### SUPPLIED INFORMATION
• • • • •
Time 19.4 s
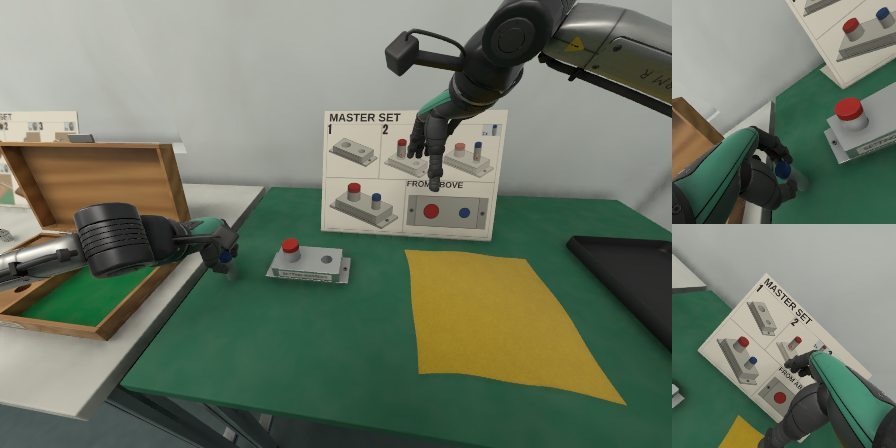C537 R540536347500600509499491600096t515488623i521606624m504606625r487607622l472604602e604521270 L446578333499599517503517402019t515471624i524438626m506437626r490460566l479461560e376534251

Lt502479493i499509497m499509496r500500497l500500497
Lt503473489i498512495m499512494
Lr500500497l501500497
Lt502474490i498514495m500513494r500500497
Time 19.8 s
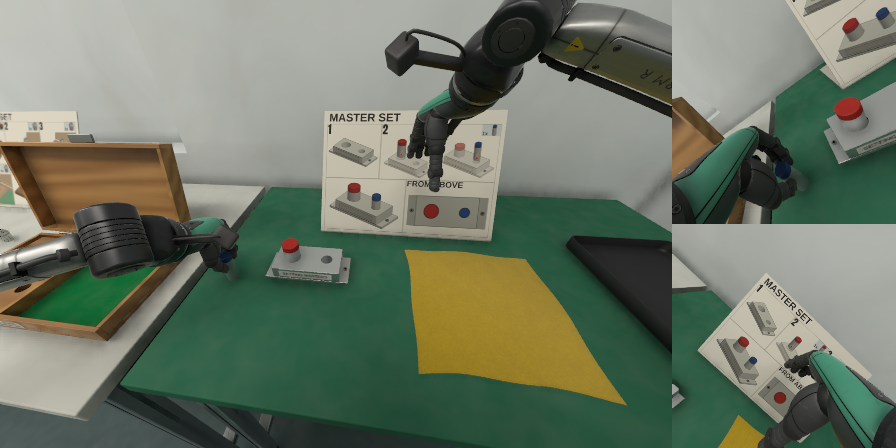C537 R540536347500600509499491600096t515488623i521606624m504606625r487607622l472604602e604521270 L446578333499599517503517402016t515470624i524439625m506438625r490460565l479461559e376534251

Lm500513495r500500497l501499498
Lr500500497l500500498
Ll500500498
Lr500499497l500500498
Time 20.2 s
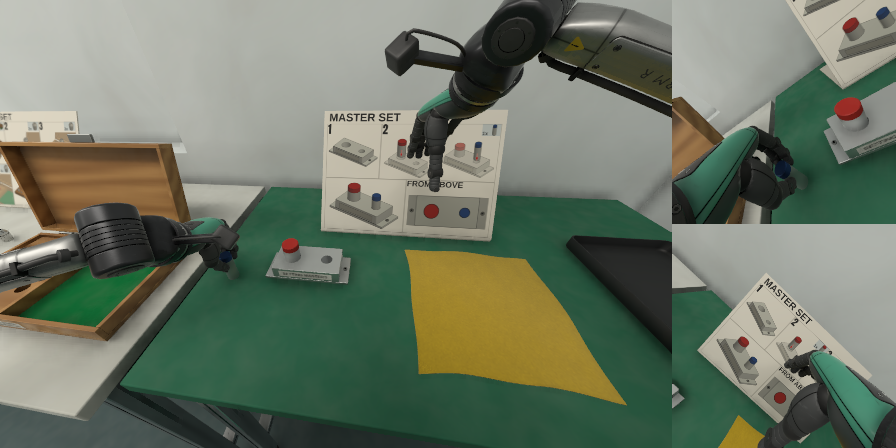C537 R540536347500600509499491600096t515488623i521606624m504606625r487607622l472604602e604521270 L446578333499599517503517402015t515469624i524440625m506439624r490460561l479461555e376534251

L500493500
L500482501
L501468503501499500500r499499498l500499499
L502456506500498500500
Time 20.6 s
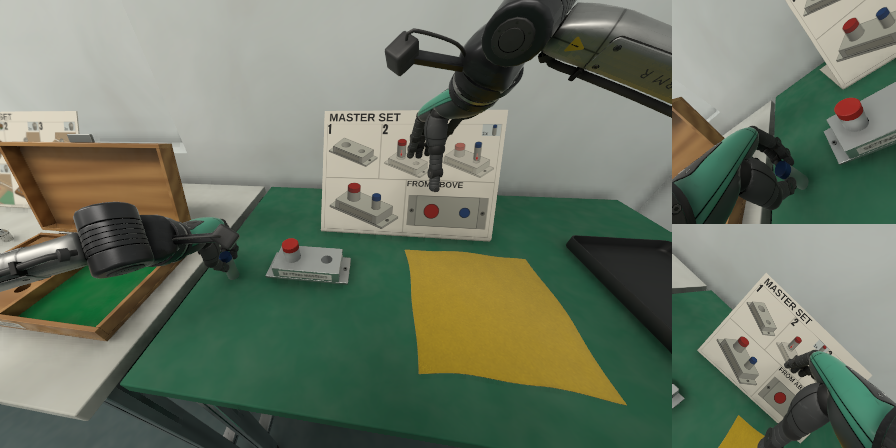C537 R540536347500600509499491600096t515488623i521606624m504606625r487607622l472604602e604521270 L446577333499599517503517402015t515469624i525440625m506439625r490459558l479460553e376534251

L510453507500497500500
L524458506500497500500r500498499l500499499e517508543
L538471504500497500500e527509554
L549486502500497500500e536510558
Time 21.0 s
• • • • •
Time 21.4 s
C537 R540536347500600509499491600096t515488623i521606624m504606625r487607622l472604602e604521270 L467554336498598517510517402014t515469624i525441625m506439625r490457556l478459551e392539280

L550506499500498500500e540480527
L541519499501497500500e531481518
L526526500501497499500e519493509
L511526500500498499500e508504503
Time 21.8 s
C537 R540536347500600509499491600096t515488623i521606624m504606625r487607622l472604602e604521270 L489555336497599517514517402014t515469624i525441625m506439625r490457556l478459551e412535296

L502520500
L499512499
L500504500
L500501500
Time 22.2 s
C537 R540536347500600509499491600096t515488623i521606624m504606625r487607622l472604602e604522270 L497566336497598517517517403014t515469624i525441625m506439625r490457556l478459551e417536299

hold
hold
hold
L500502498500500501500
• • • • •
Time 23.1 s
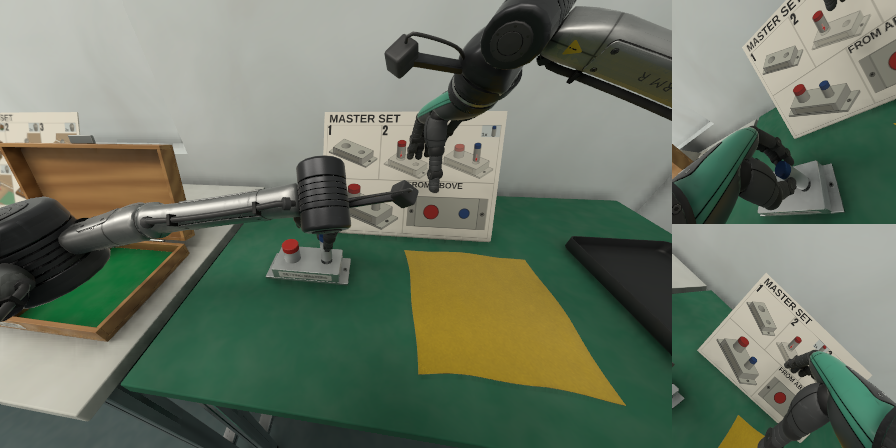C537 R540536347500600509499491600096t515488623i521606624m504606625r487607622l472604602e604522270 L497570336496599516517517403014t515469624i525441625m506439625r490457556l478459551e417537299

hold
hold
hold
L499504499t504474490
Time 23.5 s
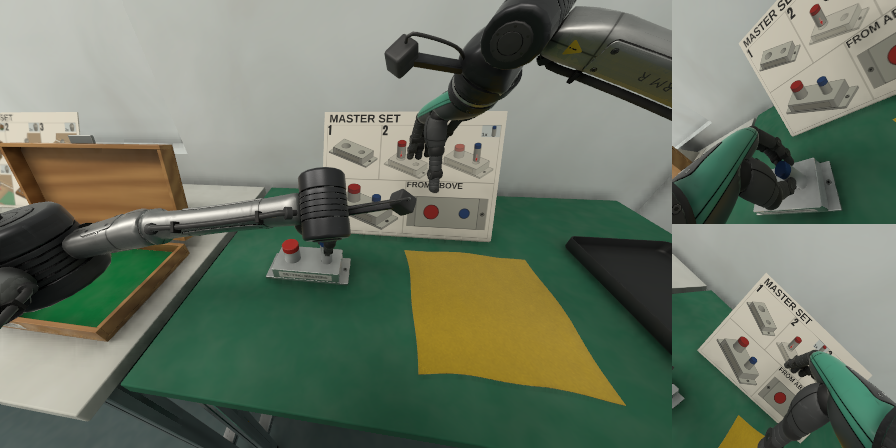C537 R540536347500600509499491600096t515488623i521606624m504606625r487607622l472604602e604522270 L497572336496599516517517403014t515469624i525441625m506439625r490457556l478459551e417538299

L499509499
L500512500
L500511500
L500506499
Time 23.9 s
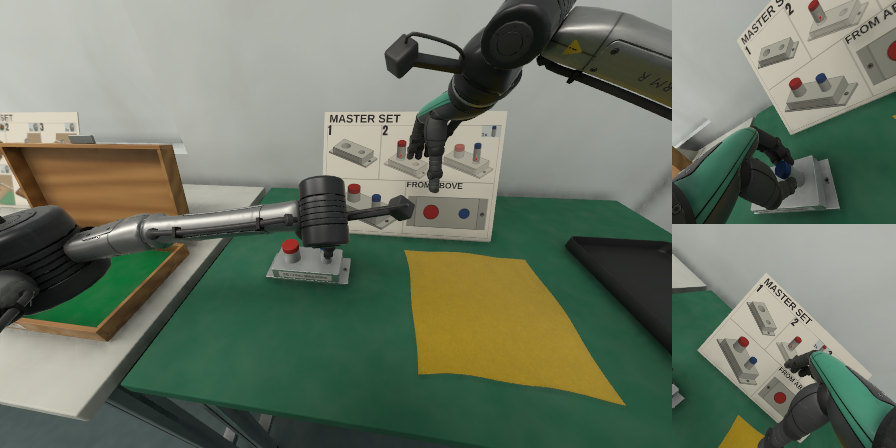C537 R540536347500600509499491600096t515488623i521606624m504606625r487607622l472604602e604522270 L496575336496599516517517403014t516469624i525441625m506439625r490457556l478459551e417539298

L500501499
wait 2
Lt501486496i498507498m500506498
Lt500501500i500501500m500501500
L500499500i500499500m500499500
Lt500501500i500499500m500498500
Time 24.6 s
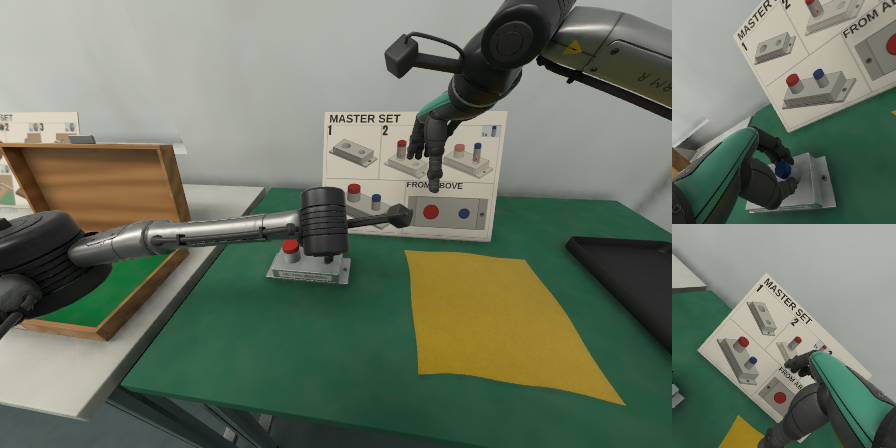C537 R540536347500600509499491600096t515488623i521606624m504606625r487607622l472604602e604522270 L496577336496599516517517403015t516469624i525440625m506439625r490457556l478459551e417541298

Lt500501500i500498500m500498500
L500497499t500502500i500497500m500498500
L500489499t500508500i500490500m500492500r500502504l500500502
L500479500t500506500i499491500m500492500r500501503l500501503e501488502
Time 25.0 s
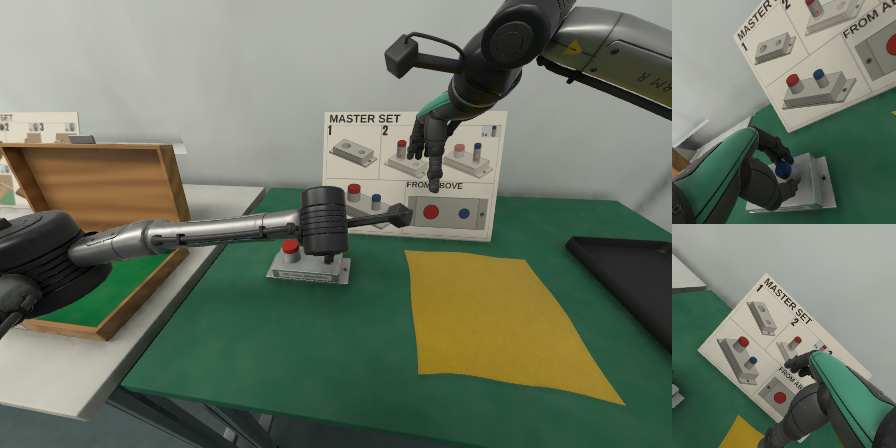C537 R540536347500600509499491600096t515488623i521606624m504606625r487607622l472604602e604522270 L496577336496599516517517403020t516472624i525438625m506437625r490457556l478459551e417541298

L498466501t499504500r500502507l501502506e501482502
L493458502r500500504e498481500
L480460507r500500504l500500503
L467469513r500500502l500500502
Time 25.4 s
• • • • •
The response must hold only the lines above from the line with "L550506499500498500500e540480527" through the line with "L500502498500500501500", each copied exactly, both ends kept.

L550506499500498500500e540480527
L541519499501497500500e531481518
L526526500501497499500e519493509
L511526500500498499500e508504503
Time 21.8 s
C537 R540536347500600509499491600096t515488623i521606624m504606625r487607622l472604602e604521270 L489555336497599517514517402014t515469624i525441625m506439625r490457556l478459551e412535296

L502520500
L499512499
L500504500
L500501500
Time 22.2 s
C537 R540536347500600509499491600096t515488623i521606624m504606625r487607622l472604602e604522270 L497566336497598517517517403014t515469624i525441625m506439625r490457556l478459551e417536299

hold
hold
hold
L500502498500500501500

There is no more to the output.